Likewise, I have never taken medication for these incidents, again because 1) I am deathly afraid that pharmaceuticals will kill off my creative drive and serve as some sort of chemical lobotomy; and 2) I never wanted to be one of those people who actually knew what it felt like to be on Prozac. The concept of taking Prozac is a great one to make jokes about, and somehow, actually taking it dilutes most of the humor involved with the joke.
I do not use these incidents as an attempt to get attention -- indeed, the opposite could be said, in that, for the most part, I spend the entire time in my apartment, I lock my bedroom door if I have roommates, I don't go out with my friends and I take my phone off the hook. In the course of my life, because of these fits I have lost three jobs, one girlfriend, and have attempted suicide on two separate occasions. I tell you this because... well, I don't know. I just have this feeling that you are sitting there, thinking to yourself that this has been a self-imposed depression, and I feel this need to convince you that it is not.
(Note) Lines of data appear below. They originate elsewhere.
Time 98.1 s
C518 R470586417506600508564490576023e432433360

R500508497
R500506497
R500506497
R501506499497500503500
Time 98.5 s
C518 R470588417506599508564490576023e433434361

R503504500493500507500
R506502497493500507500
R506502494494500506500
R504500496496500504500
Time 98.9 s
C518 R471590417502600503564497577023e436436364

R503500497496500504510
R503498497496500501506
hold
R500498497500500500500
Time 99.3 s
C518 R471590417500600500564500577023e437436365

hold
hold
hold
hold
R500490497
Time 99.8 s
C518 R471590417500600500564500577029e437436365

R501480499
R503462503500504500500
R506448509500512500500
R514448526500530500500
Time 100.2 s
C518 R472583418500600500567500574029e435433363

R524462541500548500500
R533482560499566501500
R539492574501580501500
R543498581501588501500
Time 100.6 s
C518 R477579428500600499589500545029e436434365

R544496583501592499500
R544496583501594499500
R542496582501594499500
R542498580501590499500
I tell you this particular story tonight for a fairly simple reason -- over the course of the last few weeks, I have come to realize that these simple little stories that I started writing for Sweet Alice originally to ease my writing block on my novel have turned into these great little snippets of confession, theory and entertainment, and is probably the best personal essay work I've ever written. I have decided to publish a book of the twelve best stories I've read here, and I wanted that to include a story on this particular topic tonight.
We all have our demons to wrestle, and I won't presume to know what yours are. This tonight was one of mine. Regular listeners have already heard of a number more, and future listeners will hear of a whole host yet to come. Just as I don't pretend that I can understand all of your demons, so too I don't expect all of you to understand mine. However, I leave you with this thought -- the next time you hear a voice on channel 9 telling you if you don't get help at Charter, get help somewhere, stop giving the TV the finger for a minute, stop and realize what that commercial really means, and realize that it only takes a minute to call that friend that you haven't heard from in a number of weeks.